Chairman Oleg Konieff's reply lanced out of the mumble of several voices: "Ski troops in August, Marshal Zenkovitch?"

"They will need skis before Chang is through testing us there."

"Indeed. Have you less concern for their movement from Sinkiang into Kirghiz and Kazakhstan?"

"With the shoulder-fired weapons we furnish the Kazakhs, I would say Chang is the one who will have the greater concern," Zenkovitch replied. "If the Afghans had been as well supplied against us in 1980, our gunships and personnel carriers would have availed us little."

It was a gamble to trust the southern Islamic republics which had once been member states of the USSR, but so far it was paying off. The doughty Turkic-speaking Kazakhs and Kirghiz valued their nomadic traditions more than progress. A mounted, befurred Kazakh with a self-guided SSM at his shoulder comprised a wicked welcome for an Indian gun-ship. RUS leaders were beginning to hope that buffer republics were more economical than tributary states.

"The SinoInds will suffer far more attrition than we, along the southwestern border," Konieff agreed. "Our situation south of Baikal may be more serious—if the Chinese still hope to take the new railway."

"We will know that by the efforts they make to destroy it," said Zenkovitch. "Will they send conventional air strikes, or nuke the UstKut and Kumora railyards?"

Another voice; Zenkovitch guessed it was Suslov, the dour Georgian marshal. "You seem to take the loss of our rail link for granted."

"We have known it was vulnerable. We can only sell it dearly and," he tried rough optimism, "hope the sale is not transacted."

Konieff, the crucial connection between the RUS Army high command and the all-powerful Supreme Council, headed off this clash of generals with, "Can our troops move beyond those passes to Ulan Bator?"

"I could have two divisions in Mongolia in sixty hours," Suslov rasped. "But they would only draw more Chinese into a region that must be defended man against man. Far more efficient to strike directly into Sinkiang, as I outlined in my summary."

Murmurs of agreement, with no grave dissent. RUS supply lines were much better to the Kazakhstan-Sinkiang border, and the Kazakhs — more or less friendly — were not expected to resist RUS troops moving toward China.

"And where do you stand on the defense of Irkutsk?"

"I concur with Zenkovitch," said Suslov, "with division HQ supporting a brigade of mountain troops in the passes north of Ulan Bator. No more than a brigade at the moment; we do not want to overstate our preparations there."

When Suslov and Zenkovitch agreed, it was a marriage of exigency and monolithic far-sightedness: fox and hedgehog. Konieff expected agreement from the Supreme Council and said as much.
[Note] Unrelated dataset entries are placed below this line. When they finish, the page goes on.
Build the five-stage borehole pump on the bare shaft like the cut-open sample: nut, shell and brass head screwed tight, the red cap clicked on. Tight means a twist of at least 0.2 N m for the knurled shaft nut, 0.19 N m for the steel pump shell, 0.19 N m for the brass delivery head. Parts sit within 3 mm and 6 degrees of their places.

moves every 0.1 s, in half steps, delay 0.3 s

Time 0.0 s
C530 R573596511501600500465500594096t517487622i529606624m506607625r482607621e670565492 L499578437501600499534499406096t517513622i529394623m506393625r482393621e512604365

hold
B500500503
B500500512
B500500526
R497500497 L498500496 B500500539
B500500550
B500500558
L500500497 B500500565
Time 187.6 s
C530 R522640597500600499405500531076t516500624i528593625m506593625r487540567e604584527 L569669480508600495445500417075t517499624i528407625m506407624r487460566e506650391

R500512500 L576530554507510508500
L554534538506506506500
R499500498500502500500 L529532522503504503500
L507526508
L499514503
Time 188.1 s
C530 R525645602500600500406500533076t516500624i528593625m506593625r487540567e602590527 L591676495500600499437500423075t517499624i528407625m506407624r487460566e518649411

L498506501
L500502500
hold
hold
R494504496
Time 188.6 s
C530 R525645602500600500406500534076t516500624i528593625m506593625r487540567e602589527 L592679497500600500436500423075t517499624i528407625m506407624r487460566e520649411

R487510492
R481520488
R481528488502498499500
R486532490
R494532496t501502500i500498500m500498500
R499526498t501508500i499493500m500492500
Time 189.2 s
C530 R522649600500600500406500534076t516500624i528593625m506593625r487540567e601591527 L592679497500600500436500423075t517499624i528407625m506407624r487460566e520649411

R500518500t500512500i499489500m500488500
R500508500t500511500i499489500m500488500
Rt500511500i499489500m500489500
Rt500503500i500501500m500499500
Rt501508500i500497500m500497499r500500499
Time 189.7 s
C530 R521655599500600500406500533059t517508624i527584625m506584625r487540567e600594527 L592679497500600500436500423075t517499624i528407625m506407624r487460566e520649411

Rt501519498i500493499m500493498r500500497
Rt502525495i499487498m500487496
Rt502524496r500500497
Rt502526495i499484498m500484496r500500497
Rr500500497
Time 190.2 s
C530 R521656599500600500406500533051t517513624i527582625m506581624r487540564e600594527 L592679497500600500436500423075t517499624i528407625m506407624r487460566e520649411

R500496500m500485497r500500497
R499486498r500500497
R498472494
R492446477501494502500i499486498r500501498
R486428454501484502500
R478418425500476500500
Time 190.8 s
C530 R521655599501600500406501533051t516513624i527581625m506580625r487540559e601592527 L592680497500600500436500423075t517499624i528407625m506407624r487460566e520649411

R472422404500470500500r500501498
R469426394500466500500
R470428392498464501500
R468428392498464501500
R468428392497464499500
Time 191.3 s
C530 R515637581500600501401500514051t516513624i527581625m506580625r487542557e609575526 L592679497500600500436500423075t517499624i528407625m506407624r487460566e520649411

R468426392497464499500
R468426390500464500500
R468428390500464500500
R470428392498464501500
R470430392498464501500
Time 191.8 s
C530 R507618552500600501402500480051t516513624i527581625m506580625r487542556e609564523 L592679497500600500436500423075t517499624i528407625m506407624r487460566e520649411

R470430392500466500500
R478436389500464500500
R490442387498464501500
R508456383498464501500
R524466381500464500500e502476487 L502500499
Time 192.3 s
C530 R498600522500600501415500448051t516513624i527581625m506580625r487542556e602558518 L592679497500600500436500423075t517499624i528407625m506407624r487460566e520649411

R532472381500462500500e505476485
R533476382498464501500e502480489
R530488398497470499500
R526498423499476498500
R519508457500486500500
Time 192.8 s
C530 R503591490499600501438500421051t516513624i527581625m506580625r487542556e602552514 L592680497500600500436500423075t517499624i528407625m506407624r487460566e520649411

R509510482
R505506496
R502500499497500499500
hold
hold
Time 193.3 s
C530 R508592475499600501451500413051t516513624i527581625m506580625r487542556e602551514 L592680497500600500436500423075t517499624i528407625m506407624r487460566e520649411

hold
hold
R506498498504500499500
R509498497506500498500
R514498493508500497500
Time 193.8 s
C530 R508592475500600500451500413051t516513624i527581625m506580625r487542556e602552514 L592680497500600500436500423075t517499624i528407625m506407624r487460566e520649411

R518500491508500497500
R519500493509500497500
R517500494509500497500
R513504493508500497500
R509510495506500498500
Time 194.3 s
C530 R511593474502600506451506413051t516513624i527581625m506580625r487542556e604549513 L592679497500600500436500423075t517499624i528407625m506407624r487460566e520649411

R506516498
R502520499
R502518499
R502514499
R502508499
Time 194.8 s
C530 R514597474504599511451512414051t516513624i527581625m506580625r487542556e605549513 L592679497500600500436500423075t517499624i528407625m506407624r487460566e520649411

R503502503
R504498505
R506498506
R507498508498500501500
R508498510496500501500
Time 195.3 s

In another war room near Yangku, Minister of Defense Chang Wei mused over a battle map with strategists of the CPA; the Chinese People's Army. The relief map might have seemed anachronistic with Chang, at forty-three the most vigorous leader of the CPA since Lin Piao during the historic Long March. Yet the solidity of the map lent an air of realism somehow lacking in video displays. Chang's heavy-lidded eyes were cool, but the pulse at his temple was prominent: When he spoke now, the chiefs of staff knew he addressed rotund Jung Hsia, Marshal of the 3rd CPA. "The flatlands and marshes of the Amur were a bitter lesson, compatriots. We would have done better to strike from Ulan Bator."

Jung swallowed audibly. Wu Shih, a Jung disciple who was quick to see an implication, took the apologist's role. "The Amur spearhead was a courageous blow, esteemed Chang. With more hovercraft, the 3rd Army might have reached the Dzhagdy Chain before the counterblow fell." The Dzhagdy range was the last natural barrier to the Okhotsk Sea. Once into those recesses, the CPA troops could have lived through the Wall of Lenin. “We all accepted the risk; must we not accept its consequences?"

As Chang replied he removed small counters from the map, bitterly aware of their symbolism. "Three front-line divisions are a costly consequence," he said, and glanced almost shyly at the small colorless man who had so far said nothing. "Fortunately, I am assured, Minister Cha can extract a greater toll from the enemy."